The mechanisms of peripheral damage widely studied in leprosy are still difficult to understand, diagnose and treat [30,33,36,47]. The university outpatient clinic where the research was conducted has been a reference clinic for the treatment of leprosy for over 20 years and is currently also a reference to the coinfected patients. Thus, the approaches to the diagnosis of damage and patient management are made from the perspective of the knowledge of the peripheral nerve damage of leprosy patients, in the same way that other authors have described in the literature [31, 45–46].
The neuropathies associated with HIV disease described in the literature include Symmetric Distal Sensorimotor Polyneuropathy, which is the most common form and occurs mainly in patients who do not use HAART and in later stages of the disease [48–49]. Toxic neuropathies occur due to mitochondrial changes and occur in patients taking HAART [48]. Progressive polyradiculopathies have also been described in patients before the HAART era and currently occur less frequently and in the later phase of the disease. The condition is directly related to cytomegalovirus infection and CD4 + lymphocyte counts below 200 cells/mm3 [48,50]. Demyelinating inflammatory polyneuropathies may occur in the early stages of the disease in asymptomatic patients and may occur acutely or chronically, the latter being the most common [48, 50].
The patients described herein were mostly using HAART (87%), and more than half of these had used HAART for less than one year.

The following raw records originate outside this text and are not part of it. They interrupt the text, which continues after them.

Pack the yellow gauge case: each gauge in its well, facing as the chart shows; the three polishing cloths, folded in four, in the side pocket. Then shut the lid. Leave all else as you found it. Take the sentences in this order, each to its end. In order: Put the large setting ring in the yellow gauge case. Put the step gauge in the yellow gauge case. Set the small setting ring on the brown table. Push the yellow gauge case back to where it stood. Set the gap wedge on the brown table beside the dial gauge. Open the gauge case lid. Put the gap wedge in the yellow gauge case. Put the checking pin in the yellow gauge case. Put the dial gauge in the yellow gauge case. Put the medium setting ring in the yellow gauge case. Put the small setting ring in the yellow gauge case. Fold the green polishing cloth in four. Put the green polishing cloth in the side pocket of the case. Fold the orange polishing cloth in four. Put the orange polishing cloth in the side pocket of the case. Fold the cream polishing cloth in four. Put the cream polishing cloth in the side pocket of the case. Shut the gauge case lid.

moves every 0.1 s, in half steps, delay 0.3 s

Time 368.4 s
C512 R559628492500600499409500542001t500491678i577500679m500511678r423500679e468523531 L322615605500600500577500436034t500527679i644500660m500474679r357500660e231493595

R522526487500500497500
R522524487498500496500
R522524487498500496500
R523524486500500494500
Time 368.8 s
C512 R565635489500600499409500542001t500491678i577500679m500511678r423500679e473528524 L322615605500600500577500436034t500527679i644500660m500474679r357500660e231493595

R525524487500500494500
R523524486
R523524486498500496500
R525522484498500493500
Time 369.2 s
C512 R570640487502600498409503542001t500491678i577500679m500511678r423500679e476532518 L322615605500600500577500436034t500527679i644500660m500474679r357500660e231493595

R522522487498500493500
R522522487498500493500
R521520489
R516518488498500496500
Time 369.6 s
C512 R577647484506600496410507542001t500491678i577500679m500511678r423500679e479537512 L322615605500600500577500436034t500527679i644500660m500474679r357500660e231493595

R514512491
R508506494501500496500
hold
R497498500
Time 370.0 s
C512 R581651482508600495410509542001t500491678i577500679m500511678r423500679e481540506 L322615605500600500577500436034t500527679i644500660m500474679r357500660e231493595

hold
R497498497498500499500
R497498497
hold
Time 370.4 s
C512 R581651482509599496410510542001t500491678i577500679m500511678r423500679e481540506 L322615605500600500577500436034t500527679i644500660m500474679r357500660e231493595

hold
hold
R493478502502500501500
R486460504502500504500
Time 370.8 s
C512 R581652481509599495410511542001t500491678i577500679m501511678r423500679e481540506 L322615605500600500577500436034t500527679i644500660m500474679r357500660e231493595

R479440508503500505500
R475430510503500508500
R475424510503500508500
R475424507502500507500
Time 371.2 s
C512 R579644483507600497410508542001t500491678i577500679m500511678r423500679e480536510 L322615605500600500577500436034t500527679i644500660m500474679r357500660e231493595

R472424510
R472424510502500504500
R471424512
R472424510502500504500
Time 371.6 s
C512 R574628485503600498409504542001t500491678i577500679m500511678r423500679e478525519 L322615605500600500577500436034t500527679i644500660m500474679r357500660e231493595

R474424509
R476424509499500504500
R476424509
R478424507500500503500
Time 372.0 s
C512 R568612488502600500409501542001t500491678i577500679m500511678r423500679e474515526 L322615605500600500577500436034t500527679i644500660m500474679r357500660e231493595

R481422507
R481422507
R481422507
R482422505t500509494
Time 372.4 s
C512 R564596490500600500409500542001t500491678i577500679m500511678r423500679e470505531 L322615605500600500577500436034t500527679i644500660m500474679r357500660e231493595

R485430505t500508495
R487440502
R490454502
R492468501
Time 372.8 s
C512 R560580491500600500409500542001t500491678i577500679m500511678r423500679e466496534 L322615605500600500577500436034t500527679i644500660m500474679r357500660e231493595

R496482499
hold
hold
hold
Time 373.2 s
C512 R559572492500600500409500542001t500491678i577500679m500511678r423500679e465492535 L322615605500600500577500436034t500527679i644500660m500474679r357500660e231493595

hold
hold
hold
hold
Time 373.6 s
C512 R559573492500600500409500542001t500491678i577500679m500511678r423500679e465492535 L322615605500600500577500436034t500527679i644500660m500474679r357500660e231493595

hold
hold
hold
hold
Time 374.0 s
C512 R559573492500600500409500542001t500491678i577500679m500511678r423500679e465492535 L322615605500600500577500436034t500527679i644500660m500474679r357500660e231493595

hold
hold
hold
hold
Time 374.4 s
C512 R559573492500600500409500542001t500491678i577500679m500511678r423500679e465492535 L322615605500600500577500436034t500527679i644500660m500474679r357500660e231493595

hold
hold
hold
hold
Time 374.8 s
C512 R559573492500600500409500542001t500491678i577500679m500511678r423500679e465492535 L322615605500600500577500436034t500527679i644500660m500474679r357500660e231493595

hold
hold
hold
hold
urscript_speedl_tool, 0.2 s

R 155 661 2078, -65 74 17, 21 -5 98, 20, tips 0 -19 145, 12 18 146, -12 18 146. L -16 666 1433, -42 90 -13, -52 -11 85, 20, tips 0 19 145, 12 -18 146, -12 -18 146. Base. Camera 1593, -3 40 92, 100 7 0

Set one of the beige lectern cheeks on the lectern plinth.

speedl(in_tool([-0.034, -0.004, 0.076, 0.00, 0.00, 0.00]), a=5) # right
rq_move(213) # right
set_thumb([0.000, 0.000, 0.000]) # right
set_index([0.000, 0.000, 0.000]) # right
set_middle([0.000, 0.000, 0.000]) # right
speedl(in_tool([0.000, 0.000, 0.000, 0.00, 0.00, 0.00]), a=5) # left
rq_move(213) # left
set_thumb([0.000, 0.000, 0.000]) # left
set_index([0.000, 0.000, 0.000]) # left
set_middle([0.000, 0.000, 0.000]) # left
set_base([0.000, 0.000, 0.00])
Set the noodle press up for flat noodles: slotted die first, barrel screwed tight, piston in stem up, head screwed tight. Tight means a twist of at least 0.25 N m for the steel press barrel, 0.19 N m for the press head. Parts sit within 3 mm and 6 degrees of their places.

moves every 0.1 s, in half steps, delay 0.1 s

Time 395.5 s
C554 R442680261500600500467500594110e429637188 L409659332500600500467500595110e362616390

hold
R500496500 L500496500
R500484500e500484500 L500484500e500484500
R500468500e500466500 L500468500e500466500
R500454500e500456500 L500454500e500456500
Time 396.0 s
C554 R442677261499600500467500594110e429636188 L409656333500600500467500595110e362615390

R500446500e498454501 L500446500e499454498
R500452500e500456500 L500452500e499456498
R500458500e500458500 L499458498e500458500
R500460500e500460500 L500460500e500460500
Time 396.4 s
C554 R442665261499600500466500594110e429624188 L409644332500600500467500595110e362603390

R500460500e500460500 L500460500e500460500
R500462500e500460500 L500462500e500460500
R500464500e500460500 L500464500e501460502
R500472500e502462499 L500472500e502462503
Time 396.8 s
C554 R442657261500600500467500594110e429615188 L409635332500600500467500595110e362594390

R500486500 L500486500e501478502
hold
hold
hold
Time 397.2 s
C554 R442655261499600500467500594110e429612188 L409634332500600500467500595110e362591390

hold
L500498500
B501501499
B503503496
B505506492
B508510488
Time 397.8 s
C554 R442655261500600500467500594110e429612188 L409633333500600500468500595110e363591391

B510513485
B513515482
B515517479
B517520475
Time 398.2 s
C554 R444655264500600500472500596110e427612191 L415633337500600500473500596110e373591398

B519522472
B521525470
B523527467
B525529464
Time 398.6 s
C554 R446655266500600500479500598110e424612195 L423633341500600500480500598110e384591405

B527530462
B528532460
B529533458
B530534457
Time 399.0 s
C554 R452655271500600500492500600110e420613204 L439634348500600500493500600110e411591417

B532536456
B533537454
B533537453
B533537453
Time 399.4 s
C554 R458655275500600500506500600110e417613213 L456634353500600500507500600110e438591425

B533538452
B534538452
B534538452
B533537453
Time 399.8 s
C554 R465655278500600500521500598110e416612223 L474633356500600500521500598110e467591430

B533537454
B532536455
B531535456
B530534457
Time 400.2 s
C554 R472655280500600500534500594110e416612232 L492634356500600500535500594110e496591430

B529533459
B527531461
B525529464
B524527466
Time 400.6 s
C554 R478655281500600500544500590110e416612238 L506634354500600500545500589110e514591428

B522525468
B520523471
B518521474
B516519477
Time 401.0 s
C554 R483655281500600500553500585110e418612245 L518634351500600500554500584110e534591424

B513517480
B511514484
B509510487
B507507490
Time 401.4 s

Considering that these patients and those who were not using HAART at the diagnosis of leprosy presented sensory and motor alterations, the damage does not seem attributable to the neurotoxicity of antiretroviral drugs, leading us to believe that NFI could be the sum of the sensory and motor damage caused by leprosy plus the motor sensory damage caused by HIV described in the literature in patients who do not use HAART [48,49]. This type of HIV neuropathy tends to improve with the use of HAART, which could explain the improvement in NFI during the moments of study observation, which, although they had been guided by MDT, also reflect the use of HAART over time.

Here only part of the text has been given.